Name: Friedensreich Hundertwasser
Date of Birth: December 15, 1928
Place of Birth: Vienna, Austria
Date of Death: February 19, 2000 (aged 71)
Place of Death: Auckland, New Zealand
Occupation: Artist, Architect
Father: Ernst Stowasser
Mother: Elsa Stowasser
Spouse/Ex: Herta Leitner (m. 1958-1960), Yuko Ikewada (m. 1962-1966)
Children: Heidi Trimmel
Early Life
An Austrian-born New Zealand artist and architect, Friedensreich Hundertwasser was born on 15th December 1928 in Vienna, Austria. He was substituted asymmetry, undulating swirls, and labyrinthine spirals for straight vertical and horizontal lines, which he asserted were “the rotten foundation of our doomed civilization.” He also worked in the field of environmental protection. Hundertwasser consistently worked with spiral motifs, primitive forms, spectral colors, and repetitive patterns. Although influenced by other Viennese artists, Hundertwasser was never formally affiliated with any “ism.”
Hundertwasser’s work encompasses colorful paintings, unique sculptures, fascinating edifices, and thought-provoking exhibits. He was born as Friedrich Stowasser in Vienna and developed an early interest in art. He attended the Academy of Fine Arts in Vienna, signing his works as Hundertwasser, which was a choice throughout his career. He entered the field of architecture, and after residing in Austria and France, he lived modestly in his New Zealand home, which he designed to be environmentally responsible, or ‘green.’ To expand his horizons, he entered the arena of applied art, designing flags and stamps. Politically, he showed nostalgia for the Imperial period of Austria. Hundertwasser favored constitutional monarchy as an ideal government. In his artistic themes were the factors of individualism, a man living in harmony with nature, organic forms, and hatred of squares. His legacy lives on in his art which bears his stamp of color and innovative design.

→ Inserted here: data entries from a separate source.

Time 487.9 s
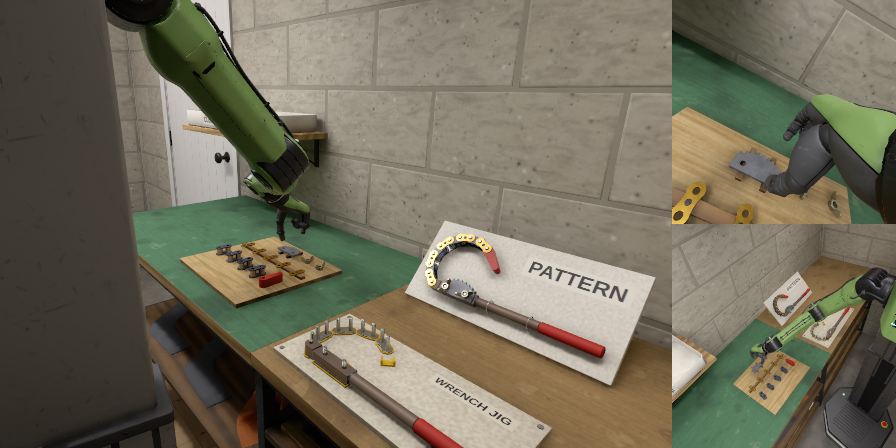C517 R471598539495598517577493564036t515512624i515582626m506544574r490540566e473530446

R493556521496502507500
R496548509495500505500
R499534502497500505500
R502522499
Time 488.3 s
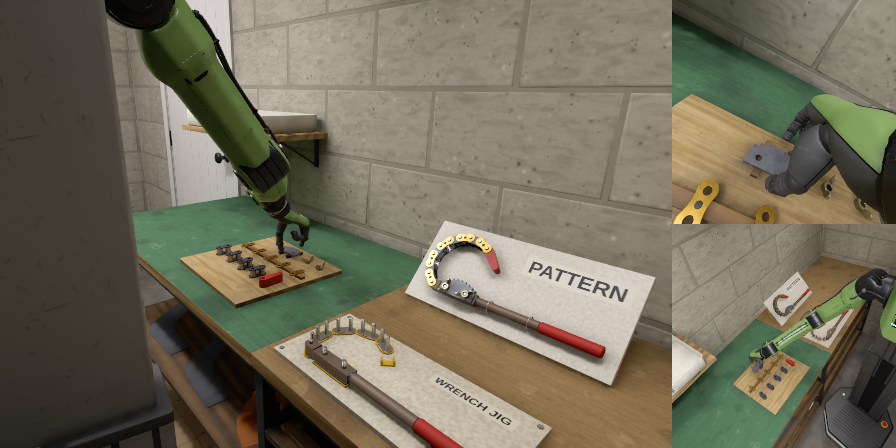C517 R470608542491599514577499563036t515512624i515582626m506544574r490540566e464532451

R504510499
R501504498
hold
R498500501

Childhood, Family and Educational Life
Friedrich Stowasser, better known by his pseudonym Friedensreich Regentag Dunkelbunt Hundertwasser, was born on 15th December 1928, in Vienna, Austria, to Elsa Stowsser, a Jewish woman, and Earnest Stowasser, a technical civil servant and World War I veteran. His father died in 1929. Hundertwasser was baptized in 1937 and supposedly joined the Hitler Youth Corps in 1941.

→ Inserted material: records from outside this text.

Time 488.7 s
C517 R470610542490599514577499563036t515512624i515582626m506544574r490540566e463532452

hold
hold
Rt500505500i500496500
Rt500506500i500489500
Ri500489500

At the age of seven, Hundertwasser affinity for art was first detected at the Montessori School of Vienna in 1936. Hundertwasser and his mother were forced to leave their home and move in with his aunt and grandmother, in 1938. The Nazi annexation of Austria precipitated their departure. In Nazi-controlled Austria, young Hundertwasser and his mother posed as Christian despite their Jewish heritage.
His maternal relatives were deported and killed in Nazi concentration camps, in 1943. After World War II, Hundertwasser studied for three months at the Academy of Fine Arts in Vienna. He left to go traveling.
Personal Life
In 1958, Friedensreich Hundertwasser married while in Gibraltar, and was subsequently divorced in 1960. After spending a year in Japan in 1962, he married Juuko Ikewada in Venice. They were divorced four years later.

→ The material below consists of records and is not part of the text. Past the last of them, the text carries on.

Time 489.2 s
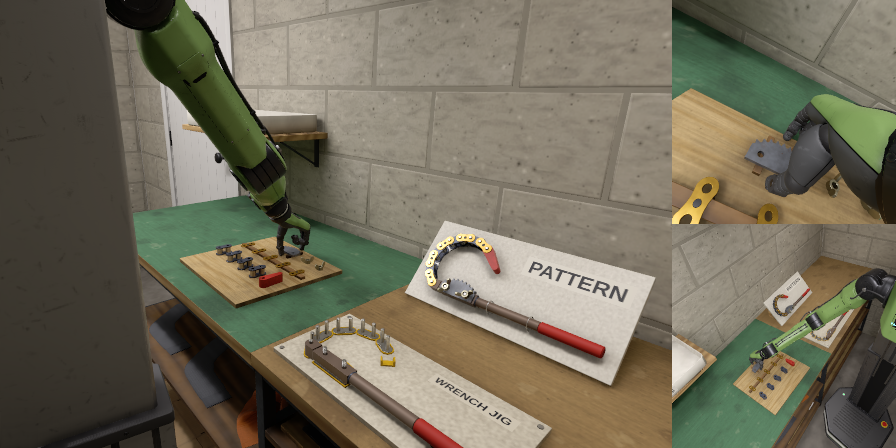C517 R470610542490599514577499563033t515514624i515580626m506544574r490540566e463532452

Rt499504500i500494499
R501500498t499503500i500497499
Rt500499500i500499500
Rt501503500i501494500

In 1982, Hundertwasser’s only child, his daughter Heidi Trimmel, was born.
Friedensreich Hundertwasser bought extensive property in New Zealand in the 1970s, including portions of the Kaurinui valley. His famous Bottle House there exemplified his belief of self-sufficiency, using solar panels, water wheel, water purification plant, and grass roofs.
Career and Works
Friedensreich Hundertwasser developed artistic skills early on. After World War II, he spent three months at the Academy of Fine Arts in Vienna. At this time he began to sign his art as Hundertwasser instead of Stowasser. He left to travel using a small set of paints he carried at all times to sketch anything that caught his eye. In Florence, he met the young French painter René Brô for the first time and they became lifelong friends. Hundertwasser’s first commercial painting success was in 1952-53 with an exhibition in Vienna.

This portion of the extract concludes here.